Thylacine. Tasmanian wolf or Tasmanian tiger. Whatever you call it, this mythically-beautiful carnivorous marsupial was a true masterpiece of biological advancement. Yet, the story of its extinction is a tragedy of human interference and aggression.
Colossal is determined to give the thylacine a second chance at life.
The last wild Tasmanian Tiger was killed between 1910 and 1920.
The last captive specimen died in 1936. Colossal can change that.
We Are Now Determined to Reverse the Problem Humans Created.
There isn’t much room for debate when it comes to identifying the main cause of the thylacine’s extinction. The thylacine was wiped from existence by very determined efforts of European settlers to hunt and eradicate it. This was due to the thylacine’s nature as a carnivore, often feeding on livestock, and ultimately leading to its categorization as a pest animal.
So much so that in 1830, the Van Diemens Land Co. introduced a bounty on the thylacine. Several decades later in 1888, the Tasmanian Parliament placed an official bounty of 1 pound on thylacines, according to the Tasmania Parks and Wildlife Service.

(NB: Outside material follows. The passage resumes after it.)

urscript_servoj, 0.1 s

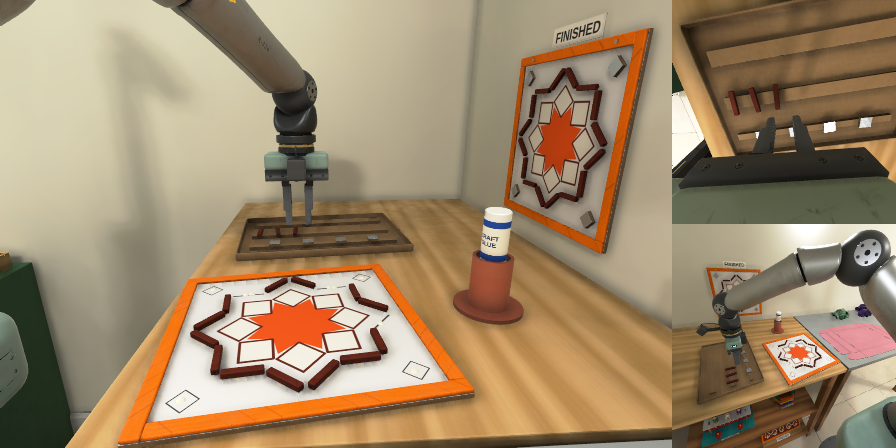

These bounties led to a more lethal approach to controlling the thylacine problem, and as the hunting efforts increased, the numbers dwindled rapidly. The thylacine was forced off its land and finally into extinction in September of 1936.
The Last Thylacine
In July of 1936 the Australian government granted the Thylacine species protection. However, this shift in public opinion and conservation awareness came too late. On September 7th, 1936, only two months after the species was granted a protected status, Benjamin, the last known thylacine, died from exposure at the Beaumaris Zoo in Hobart.
The de-extinction of the Thylacine will develop key technologies and resources which are critical to help preserve and conserve Australia’s extant marsupial species.
Australia released a series of stamps depicting the Thylacine beginning in the 1960s.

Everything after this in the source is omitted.